Governo Lula insistiu em mudanças no capítulo relacionado às compras governamentais, para ampliar o rol de situações nas quais o governo poderia preferir empresas nacionais nas compras públicas

Por Beatriz Bulla
Atualização:

O acordo comercial entre União Europeia e Mercosul já havia sido politicamente concluído uma vez, em 2019, mas nunca foi assinado. O tratado foi renegociado nos últimos dois anos, entre 2023 e 2024, e o governo Lula quis deixar o seu DNA no texto, alterando o que havia sido fechado pelo governo Bolsonaro. Nesta sexta-feira, 6, ao anunciar a conclusão do acordo, o presidente Luiz Inácio Lula da Silva disse que o tratado de 2019 tinha condições “inaceitáveis”.
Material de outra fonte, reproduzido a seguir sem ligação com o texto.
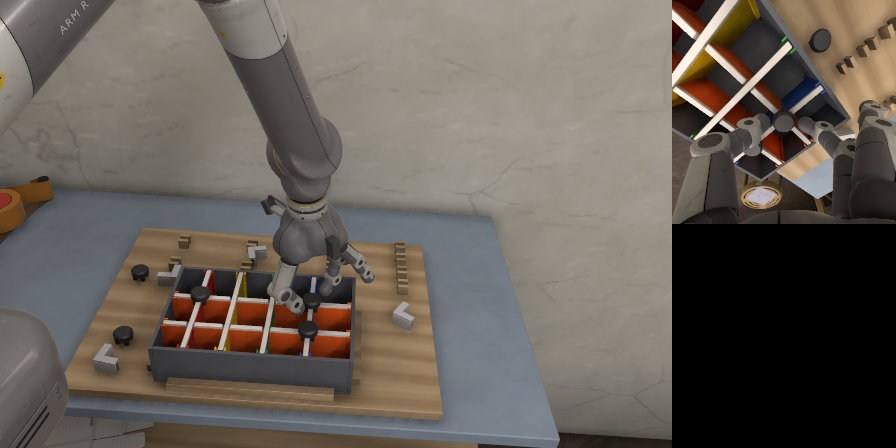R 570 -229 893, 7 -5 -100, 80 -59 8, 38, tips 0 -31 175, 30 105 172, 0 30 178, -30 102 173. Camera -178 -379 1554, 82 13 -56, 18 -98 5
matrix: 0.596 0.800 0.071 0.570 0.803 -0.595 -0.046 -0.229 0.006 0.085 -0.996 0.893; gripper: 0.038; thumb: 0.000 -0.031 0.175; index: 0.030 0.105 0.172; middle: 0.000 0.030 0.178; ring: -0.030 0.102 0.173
“O acordo que finalizamos hoje é bem diferente do anunciado em 2019. As condições que herdamos eram inaceitáveis. Foi preciso incorporar ao acordo temas de relevância ao Mercosul”, disse. “Conseguimos preservar nossos interesses em compras governamentais, o que nos permitirá implementar políticas públicas em áreas como saúde, agricultura familiar, ciência e tecnologia.”

O texto final do acordo ainda não foi divulgado. O Estadão teve acesso, no entanto, a documento elaborado pelo governo brasileiro sobre os principais pontos negociados.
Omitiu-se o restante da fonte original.